POTHINUS. Caesar: you think that Cleopatra is devoted to you.

CAESAR (gravely). My friend: I already know what I think. Come to
your offer.

POTHINUS. I will deal plainly. I know not by what strange gods
you have been enabled to defend a palace and a few yards of beach
against a city and an army. Since we cut you off from Lake
Mareotis, and you dug wells in the salt sea sand and brought up
buckets of fresh water from them, we have known that your gods
are irresistible, and that you are a worker of miracles.
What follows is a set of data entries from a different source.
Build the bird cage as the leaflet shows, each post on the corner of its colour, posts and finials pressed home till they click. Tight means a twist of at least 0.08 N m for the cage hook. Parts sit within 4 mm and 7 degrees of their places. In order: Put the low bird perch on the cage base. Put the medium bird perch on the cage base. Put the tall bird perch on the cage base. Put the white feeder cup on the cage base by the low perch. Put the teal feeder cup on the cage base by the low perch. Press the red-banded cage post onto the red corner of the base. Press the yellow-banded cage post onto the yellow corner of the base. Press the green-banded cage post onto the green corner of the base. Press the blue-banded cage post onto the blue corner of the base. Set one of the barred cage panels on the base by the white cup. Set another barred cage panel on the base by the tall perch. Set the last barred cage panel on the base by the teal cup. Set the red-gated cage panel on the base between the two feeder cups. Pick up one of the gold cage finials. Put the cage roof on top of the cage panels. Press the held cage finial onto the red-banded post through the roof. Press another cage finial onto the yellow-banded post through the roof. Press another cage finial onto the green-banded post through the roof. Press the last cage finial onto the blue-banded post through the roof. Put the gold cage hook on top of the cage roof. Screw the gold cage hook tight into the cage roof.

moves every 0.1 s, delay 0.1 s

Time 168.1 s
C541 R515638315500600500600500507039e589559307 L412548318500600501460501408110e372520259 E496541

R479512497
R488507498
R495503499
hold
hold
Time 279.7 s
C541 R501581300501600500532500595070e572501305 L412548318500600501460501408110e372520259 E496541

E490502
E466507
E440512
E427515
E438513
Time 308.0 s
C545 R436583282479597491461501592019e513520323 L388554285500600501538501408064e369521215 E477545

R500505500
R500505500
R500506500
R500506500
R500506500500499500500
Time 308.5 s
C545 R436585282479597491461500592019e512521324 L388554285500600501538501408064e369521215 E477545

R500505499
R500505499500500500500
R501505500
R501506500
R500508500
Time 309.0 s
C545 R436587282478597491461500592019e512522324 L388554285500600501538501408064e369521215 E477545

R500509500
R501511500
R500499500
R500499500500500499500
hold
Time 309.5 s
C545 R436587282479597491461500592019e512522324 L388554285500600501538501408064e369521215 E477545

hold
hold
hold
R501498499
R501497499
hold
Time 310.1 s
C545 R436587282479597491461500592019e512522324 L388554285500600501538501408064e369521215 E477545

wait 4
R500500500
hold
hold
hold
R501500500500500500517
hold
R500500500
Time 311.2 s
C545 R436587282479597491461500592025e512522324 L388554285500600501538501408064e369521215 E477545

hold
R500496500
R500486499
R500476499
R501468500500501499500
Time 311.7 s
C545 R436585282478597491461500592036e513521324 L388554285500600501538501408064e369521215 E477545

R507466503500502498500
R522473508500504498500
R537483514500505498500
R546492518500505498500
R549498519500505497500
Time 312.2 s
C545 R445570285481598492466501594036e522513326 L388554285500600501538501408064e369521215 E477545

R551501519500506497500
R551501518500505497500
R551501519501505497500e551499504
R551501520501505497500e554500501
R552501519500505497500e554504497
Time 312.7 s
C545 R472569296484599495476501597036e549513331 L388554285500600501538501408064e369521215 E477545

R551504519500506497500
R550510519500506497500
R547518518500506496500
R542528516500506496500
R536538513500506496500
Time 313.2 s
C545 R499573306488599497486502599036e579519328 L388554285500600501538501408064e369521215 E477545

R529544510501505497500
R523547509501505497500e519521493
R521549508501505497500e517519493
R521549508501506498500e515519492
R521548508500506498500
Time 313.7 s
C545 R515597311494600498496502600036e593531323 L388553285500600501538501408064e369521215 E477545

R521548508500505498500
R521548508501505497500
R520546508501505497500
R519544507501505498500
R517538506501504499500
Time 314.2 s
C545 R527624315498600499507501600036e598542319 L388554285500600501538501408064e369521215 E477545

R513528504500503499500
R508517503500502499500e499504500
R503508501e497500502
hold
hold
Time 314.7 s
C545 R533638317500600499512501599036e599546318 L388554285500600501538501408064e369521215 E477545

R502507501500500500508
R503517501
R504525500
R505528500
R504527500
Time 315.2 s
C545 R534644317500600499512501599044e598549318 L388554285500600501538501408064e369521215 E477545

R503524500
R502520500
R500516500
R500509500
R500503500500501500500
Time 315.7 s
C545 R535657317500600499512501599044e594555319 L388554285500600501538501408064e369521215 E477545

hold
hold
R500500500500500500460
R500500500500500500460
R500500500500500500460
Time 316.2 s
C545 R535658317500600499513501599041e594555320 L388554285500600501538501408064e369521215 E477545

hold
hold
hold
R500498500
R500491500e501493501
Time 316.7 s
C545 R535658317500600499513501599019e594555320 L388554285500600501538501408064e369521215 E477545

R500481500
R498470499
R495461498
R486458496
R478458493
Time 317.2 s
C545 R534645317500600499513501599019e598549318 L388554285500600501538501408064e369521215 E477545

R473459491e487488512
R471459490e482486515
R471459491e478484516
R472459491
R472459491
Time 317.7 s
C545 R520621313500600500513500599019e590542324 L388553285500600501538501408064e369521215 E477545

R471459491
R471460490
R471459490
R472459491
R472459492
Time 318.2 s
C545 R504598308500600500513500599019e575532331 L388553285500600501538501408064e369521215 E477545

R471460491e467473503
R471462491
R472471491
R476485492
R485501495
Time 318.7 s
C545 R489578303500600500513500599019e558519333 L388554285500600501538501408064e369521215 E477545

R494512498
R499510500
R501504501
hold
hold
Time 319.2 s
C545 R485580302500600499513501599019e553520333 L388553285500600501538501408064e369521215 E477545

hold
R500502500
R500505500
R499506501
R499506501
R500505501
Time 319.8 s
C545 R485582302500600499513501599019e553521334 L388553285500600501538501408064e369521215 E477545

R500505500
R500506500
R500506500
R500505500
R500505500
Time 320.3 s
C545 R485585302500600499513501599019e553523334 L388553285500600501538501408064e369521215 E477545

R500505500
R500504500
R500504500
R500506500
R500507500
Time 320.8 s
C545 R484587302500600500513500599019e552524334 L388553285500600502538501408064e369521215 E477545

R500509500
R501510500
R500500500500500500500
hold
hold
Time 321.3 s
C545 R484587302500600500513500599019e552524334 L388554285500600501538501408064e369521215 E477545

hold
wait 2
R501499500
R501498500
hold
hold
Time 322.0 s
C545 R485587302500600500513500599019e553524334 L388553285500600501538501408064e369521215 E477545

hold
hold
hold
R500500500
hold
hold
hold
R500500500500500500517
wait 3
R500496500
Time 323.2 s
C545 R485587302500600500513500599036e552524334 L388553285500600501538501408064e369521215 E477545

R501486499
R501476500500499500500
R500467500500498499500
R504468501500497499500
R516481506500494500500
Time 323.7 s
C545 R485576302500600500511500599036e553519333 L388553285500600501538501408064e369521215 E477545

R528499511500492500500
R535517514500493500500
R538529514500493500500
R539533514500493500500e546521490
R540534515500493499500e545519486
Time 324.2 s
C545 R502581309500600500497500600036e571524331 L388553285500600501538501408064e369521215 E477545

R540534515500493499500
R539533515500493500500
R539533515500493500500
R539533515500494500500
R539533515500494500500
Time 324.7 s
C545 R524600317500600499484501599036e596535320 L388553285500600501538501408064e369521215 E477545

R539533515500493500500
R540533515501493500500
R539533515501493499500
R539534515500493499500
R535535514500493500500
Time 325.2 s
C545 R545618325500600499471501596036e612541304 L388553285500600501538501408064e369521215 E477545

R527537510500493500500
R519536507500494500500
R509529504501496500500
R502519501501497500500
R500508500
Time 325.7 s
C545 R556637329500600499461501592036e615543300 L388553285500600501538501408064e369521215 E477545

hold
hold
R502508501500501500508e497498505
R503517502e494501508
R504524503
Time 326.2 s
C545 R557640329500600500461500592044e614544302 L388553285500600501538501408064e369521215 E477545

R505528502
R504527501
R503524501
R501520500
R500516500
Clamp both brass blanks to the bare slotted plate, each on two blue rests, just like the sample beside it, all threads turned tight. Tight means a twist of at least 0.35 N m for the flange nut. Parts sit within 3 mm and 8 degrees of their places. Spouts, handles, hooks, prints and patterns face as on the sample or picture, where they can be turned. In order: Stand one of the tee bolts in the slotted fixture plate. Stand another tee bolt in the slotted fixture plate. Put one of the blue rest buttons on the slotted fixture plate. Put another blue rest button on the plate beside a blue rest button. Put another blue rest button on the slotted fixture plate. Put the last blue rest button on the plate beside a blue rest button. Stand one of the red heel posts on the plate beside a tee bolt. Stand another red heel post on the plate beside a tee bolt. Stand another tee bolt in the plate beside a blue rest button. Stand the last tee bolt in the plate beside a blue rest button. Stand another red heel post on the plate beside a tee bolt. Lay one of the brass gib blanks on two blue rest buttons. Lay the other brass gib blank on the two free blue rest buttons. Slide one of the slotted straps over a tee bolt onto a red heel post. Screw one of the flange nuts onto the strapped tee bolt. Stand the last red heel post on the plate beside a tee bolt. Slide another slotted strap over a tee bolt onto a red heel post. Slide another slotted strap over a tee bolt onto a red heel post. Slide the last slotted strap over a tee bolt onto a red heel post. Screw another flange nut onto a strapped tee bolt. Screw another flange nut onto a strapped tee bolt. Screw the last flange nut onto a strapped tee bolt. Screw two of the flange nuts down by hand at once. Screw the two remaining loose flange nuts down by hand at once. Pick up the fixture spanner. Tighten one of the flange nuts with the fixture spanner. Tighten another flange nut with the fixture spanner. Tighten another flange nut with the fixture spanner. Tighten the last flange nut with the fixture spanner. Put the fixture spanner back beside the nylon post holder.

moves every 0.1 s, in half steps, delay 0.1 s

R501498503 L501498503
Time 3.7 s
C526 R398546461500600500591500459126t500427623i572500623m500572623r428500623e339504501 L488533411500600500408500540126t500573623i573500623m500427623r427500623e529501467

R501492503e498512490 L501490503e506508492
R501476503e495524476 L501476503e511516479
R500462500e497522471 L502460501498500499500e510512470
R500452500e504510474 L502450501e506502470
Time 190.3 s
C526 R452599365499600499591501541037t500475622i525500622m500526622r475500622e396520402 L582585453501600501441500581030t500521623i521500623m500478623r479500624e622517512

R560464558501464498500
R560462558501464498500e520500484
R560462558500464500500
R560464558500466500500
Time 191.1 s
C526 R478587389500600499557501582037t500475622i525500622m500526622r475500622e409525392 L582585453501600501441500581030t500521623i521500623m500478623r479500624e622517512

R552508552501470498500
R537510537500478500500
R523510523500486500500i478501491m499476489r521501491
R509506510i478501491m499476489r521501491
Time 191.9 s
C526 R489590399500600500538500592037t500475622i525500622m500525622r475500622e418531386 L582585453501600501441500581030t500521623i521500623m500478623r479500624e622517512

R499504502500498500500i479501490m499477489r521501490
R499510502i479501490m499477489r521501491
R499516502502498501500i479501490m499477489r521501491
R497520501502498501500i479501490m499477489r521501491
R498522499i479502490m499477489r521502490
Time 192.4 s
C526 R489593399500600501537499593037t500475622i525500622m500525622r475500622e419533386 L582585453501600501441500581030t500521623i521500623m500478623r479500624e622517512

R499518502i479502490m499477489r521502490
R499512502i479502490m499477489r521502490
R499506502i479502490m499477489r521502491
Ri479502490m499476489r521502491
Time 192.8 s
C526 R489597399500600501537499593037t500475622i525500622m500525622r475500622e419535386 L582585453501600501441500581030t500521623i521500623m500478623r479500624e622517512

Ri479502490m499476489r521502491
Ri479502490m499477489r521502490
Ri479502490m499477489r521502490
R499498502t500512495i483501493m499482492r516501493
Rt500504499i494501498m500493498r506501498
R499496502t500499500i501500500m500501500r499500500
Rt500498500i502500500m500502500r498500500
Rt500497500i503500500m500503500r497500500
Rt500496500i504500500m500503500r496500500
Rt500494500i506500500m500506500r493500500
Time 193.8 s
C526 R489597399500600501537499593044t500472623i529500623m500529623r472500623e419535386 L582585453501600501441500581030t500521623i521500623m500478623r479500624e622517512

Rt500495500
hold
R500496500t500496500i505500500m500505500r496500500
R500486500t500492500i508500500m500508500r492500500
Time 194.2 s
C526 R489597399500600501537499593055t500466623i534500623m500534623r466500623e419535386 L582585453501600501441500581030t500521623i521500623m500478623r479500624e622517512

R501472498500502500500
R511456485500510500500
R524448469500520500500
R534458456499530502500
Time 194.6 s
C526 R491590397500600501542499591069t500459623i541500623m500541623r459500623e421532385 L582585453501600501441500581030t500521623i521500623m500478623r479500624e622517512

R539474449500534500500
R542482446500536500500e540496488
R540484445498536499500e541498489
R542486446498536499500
I no
longer threaten you.

RUFIO (sarcastically). Very handsome of you, indeed.

POTHINUS. So be it: you are the master. Our gods sent the north
west winds to keep you in our hands; but you have been too strong
for them.

CAESAR (gently urging him to come to the point). Yes, yes, my
friend. But what then?

RUFIO. Spit it out, man. What have you to say?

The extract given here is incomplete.